Y = Parameter('Y', 30, 60, 50)
A = Parameter('A', 1, 500, 100)
b = Parameter('b', 5, 30, 20)

#%% 
# Now we can create a :class:`~matcal.sierra.material.Material` class 
# and corresponding material file for the calibration. 
# The input deck for this material model in SIERRA/SM is shown below::
# 
#    begin material j2_voce
#      density = 0.000254
#      begin parameters for model j2_plasticity
#        youngs modulus                = 9.9e6
#        poissons ratio                =   0.33
#        yield stress                  = {Y*1e3}
#
#        hardening model = voce
#        hardening modulus = {A*1e3}
#        exponential coefficient = {b} 
#       end
#    end
# 
# The material that we are calibrating is a 6061-T6 aluminum. The elastic
# properties and density can be pulled from the literature. In this case
# we use values provided by MMPDS10 :cite:p:`MMPDS10`. 
# With this SIERRA/SM input saved in the current directory as "sierra_sm_voce_hardening.inc", 
# we can create the :class:`~matcal.sierra.material.Material` and the 
# :class:`~matcal.sierra.models.UniaxialLoadingMaterialPointModel`. 

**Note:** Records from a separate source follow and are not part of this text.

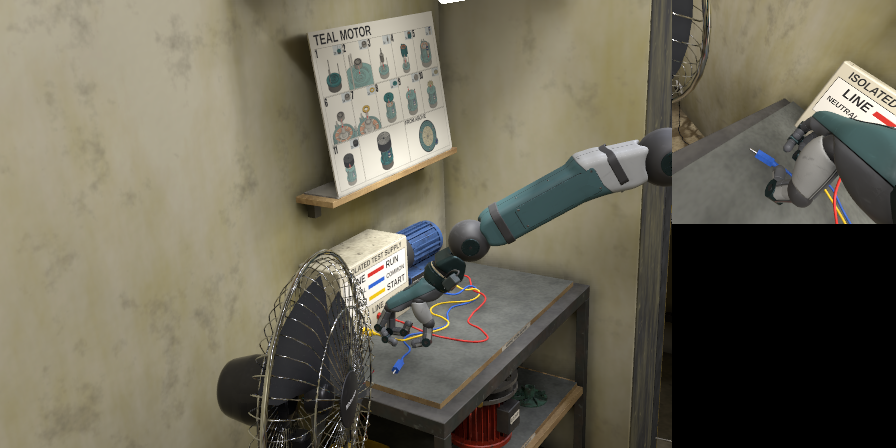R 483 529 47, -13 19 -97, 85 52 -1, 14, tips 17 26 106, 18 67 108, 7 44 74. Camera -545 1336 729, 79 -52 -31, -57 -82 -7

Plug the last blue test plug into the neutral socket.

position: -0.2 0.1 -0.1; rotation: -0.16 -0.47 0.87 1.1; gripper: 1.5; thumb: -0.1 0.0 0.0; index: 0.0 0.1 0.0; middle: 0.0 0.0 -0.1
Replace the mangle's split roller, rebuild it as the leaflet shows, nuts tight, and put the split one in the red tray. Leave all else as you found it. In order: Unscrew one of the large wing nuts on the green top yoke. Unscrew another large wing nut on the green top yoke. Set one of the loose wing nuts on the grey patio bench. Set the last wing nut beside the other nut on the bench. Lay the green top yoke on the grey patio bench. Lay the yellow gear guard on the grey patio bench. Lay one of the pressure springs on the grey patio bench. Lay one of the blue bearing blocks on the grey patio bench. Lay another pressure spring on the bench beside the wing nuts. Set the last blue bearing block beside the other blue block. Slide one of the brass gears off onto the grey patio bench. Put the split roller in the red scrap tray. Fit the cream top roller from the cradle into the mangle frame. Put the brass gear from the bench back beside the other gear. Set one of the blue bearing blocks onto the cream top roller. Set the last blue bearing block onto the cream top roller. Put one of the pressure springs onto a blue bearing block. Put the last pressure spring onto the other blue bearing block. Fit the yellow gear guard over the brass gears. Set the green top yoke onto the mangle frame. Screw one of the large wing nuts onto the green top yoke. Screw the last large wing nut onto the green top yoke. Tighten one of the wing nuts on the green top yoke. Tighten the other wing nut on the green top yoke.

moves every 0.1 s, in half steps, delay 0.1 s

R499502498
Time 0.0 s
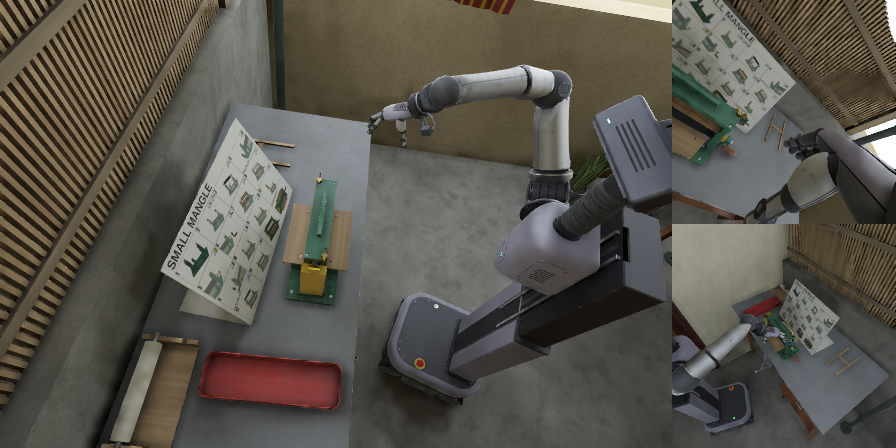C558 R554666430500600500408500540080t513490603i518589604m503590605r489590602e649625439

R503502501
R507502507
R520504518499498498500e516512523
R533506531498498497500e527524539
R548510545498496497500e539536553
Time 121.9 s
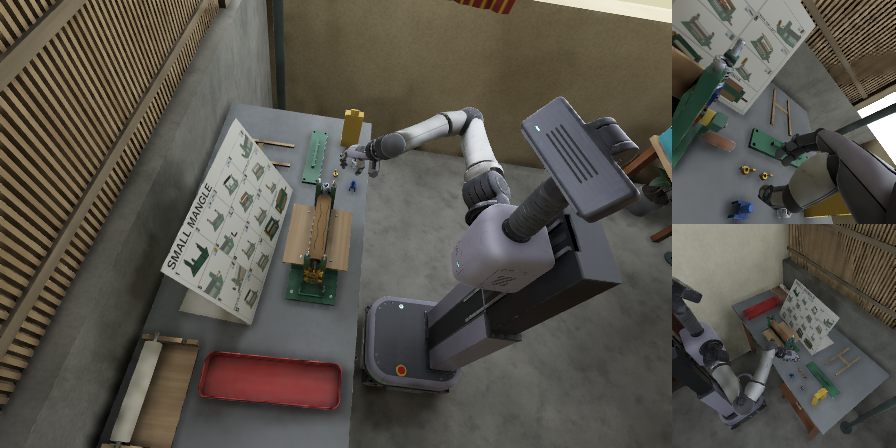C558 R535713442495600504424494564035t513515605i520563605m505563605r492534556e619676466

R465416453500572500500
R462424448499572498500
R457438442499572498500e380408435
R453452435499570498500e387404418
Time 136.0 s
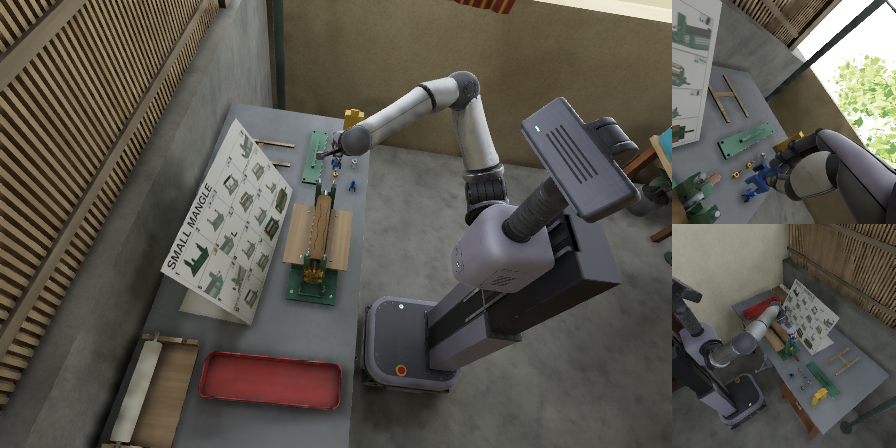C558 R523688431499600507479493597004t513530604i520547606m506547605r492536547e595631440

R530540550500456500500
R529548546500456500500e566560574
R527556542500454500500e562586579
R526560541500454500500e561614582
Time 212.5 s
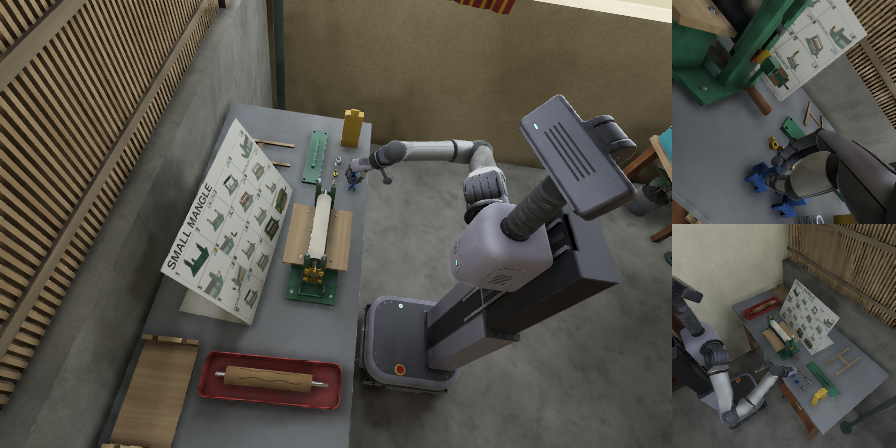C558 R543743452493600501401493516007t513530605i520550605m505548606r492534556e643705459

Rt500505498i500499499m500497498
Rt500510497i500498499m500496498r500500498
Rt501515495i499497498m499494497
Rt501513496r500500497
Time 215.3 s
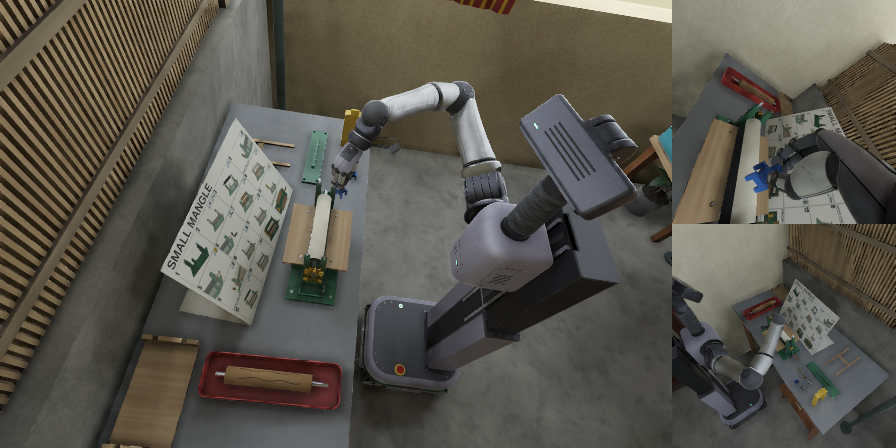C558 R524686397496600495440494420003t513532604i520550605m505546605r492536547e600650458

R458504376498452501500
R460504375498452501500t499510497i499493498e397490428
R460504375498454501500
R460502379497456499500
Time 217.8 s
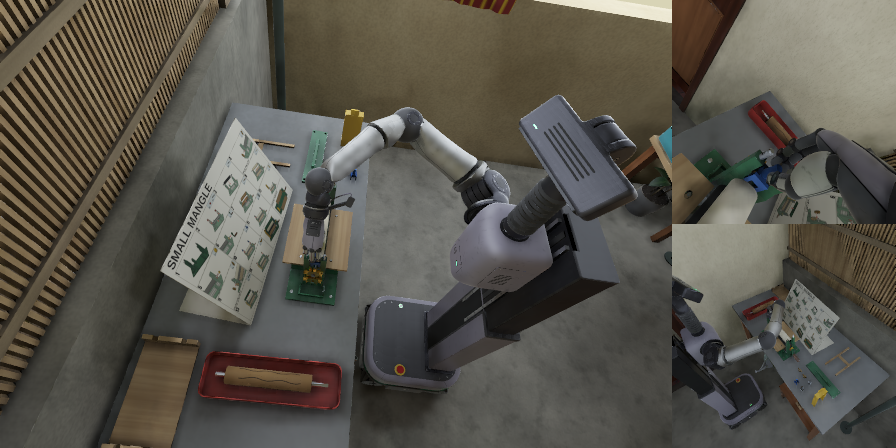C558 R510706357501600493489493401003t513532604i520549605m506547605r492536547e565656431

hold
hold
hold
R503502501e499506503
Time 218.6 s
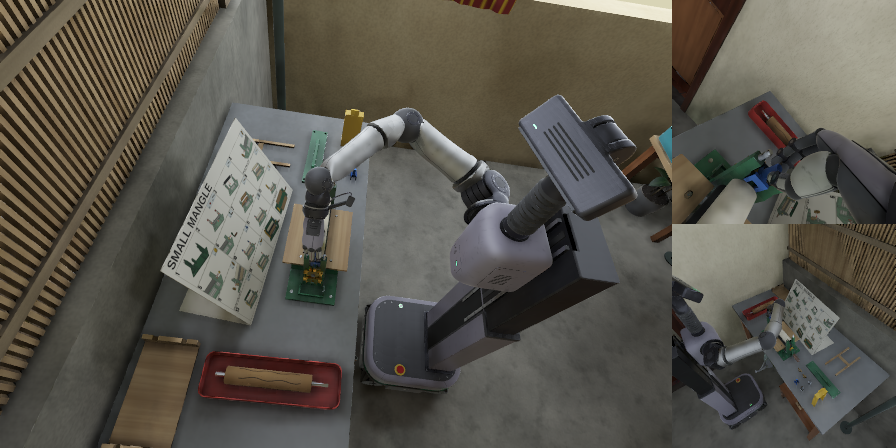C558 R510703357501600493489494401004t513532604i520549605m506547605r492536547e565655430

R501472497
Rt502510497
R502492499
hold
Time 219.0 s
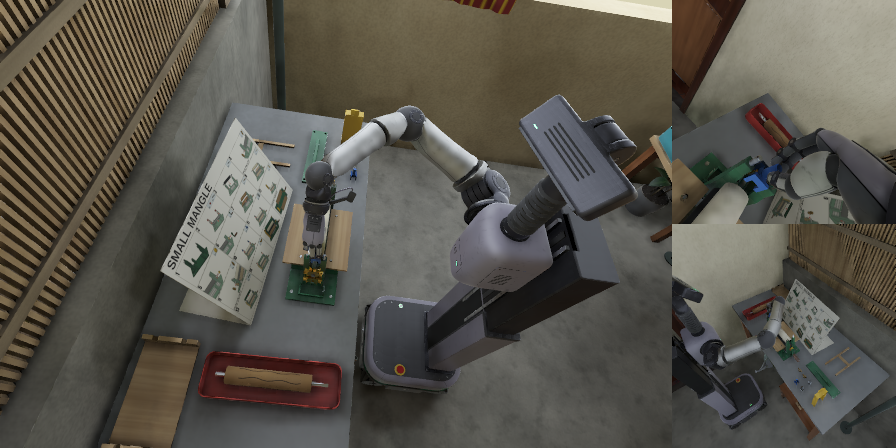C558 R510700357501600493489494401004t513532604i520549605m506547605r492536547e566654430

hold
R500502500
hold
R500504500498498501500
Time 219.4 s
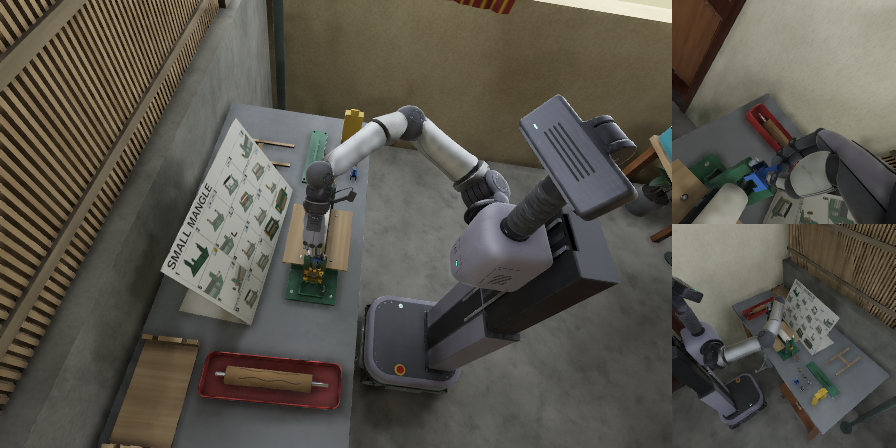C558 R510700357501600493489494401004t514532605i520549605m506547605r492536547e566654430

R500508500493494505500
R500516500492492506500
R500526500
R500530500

j2_voce = Material("j2_voce", "sierra_sm_voce_hardening.inc", "j2_plasticity")

mat_point_model = UniaxialLoadingMaterialPointModel(j2_voce)
mat_point_model.add_boundary_condition_data(boundary_data_collection)
mat_point_model.set_name("compression_mat_point")

#%%
# Next the parameters are passed to a study. In this case, we will 
# use a :class:`~matcal.dakota.local_calibration_studies.GradientCalibrationStudy`
# to perform the calibration. For this simple set of data and simple model, 
# this type of study will work well.
calibration = GradientCalibrationStudy(Y, A, b)
calibration.set_results_storage_options(results_save_frequency=4)

#%%
# The last component needed for the calibration is an objective to minimize.
# For this calibration, we will use a 
# :class:`~matcal.core.objective.CurveBasedInterpolatedObjective`
# that matches the true stress/strain curve generated using the model to the 
# experimental data collected.

objective = CurveBasedInterpolatedObjective('true_strain','true_stress')
#%%
#.. warning::
#    The :class:`~matcal.core.objective.CurveBasedInterpolatedObjective` expects
#    the independent data field to be monotonically increasing since it is uses
#    the NumPy interp method to interpolate the simulation data to the experiment
#    data independent field locations. To support negative data, MatCal 
#    sorts the data so that the independent variable is monotonically increasing 
#    to meet this requirement. Be sure your data will behave as intended when passed
#    to this objective.


#%%
# One more step remains before this objective is ready for use in the calibration.
# Since the material data being used for the calibration has unloading data 
# and our  model does not, we must modify the objective or the data to remove this data 
# from the calibration. With the objective we are using, we do not want to modify the 
# QoI Extractor since this objective has a predefined extractor for interpolation. 
# We also want to keep the entire original dataset. This leaves us with the 
# option to use a weighting function that modifies the residuals such that 
# the unloading points do not affect the objective. We also *should* remove the 
# elastic loading portion of the curve. Since we are not 
# calibrating the elastic parameters, it should not contribute to the residual. 
# Furthermore, since this portion of the curve is steep, even small errors in the slope could
# lead to large contribution 
# to the objectives. Therefore, to ensure the objective provides the calibration we want, we use a
# :class:`~matcal.core.residuals.UserFunctionWeighting` to ensure only the data 
# we want to use for calibration affects the objective. 
# To do so, we define a function that performs the residual weighting. 
# Once again, we can leverage NumPy array slicing to select the data 
# we wish to exclude and set their weights to zero, effectively removing their
# influence on the objective.

def remove_high_and_low_strain_from_residual(true_strains, true_stresses, residuals):
    import numpy as np
    weights = np.ones(len(residuals))
    weights[(-true_strains > 0.5) | (-true_strains < 0.0035)] = 0
    return weights*residuals

residual_weights = UserFunctionWeighting("true_strain", "true_stress", 
                                         remove_high_and_low_strain_from_residual)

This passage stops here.